Abu Saman lives in a sprawling tent camp in a beach area on the outskirts of Rafah

Having three dogs in a tent on a Gaza beach complicates an already difficult situation, but the smile on teenager Hassan Abu Saman’s face as he strokes the animals shows that it’s all about him worth it.

He has been a dog lover since childhood and had 16 dogs before the Israel-Hamas war devastated the Gaza Strip, but when he fled the Nuserat refugee camp, he took only three of them with him: Mofaz, Lucy and Dahab camps in central Gaza.

“After the matter was resolved, I found a car to pick up the remaining people, but when I came back, I didn’t find them, they were lost. I went back to look for them a second time and found them.” The house was bombed ,” said 17-year-old Abu Saman.

He is one of an estimated 1.5 million Palestinians who have flocked to Rafah in southern Gaza, near the Egyptian border, to escape an Israeli military offensive, although Israel says it plans a ground offensive there as well.

Abu Saman lives in a sprawling tent camp in a beach area on the outskirts of Rafah with his family and three dogs, who follow him wherever he goes. They were popular with the kids at camp, who took turns petting them.

Abu Saman calls the dogs “my other kind of friends” and talks about them like people.

“He had been very depressed because of the war,” he said of Mofaz, the eldest of the three.

Finding enough food is a problem for both dogs and humans, and Abu Saman said Lucy and Dahab lost weight because they usually eat a special dog food that is no longer available.
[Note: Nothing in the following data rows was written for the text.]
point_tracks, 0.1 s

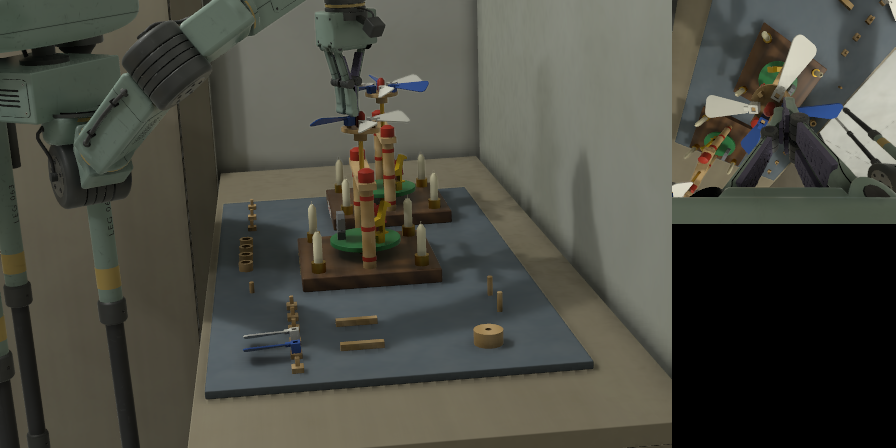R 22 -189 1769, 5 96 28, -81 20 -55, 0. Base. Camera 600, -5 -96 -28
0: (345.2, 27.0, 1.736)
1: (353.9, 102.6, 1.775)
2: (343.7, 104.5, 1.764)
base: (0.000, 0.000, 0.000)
The future is uncertain for the teenager, his family and his beloved pets.

“If we come back, the house will be razed to the ground. He doesn’t have a house or anything,” he said, referring to Mofaz, whom he caressed as he spoke.

According to Israel, the war was triggered by an attack by Hamas militants on southern Israel on October 7 that left 1,200 people dead and 253 taken hostage.

Israel, vowing to destroy Hamas, launched air and ground attacks on Gaza that killed more than 29,000 people, according to local health officials. It also displaced much of its 2.3 million people, caused widespread hunger and reduced much of the territory to rubble.

(Except for the headline, this story has not been edited by NDTV staff and is published from a syndicated feed.)